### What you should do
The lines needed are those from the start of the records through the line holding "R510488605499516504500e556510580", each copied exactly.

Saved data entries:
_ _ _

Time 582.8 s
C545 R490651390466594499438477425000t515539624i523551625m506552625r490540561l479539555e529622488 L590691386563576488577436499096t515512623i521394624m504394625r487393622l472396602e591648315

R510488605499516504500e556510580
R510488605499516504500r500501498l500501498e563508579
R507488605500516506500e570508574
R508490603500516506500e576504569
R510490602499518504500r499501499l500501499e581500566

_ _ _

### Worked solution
Time 582.8 s
C545 R490651390466594499438477425000t515539624i523551625m506552625r490540561l479539555e529622488 L590691386563576488577436499096t515512623i521394624m504394625r487393622l472396602e591648315

R510488605499516504500e556510580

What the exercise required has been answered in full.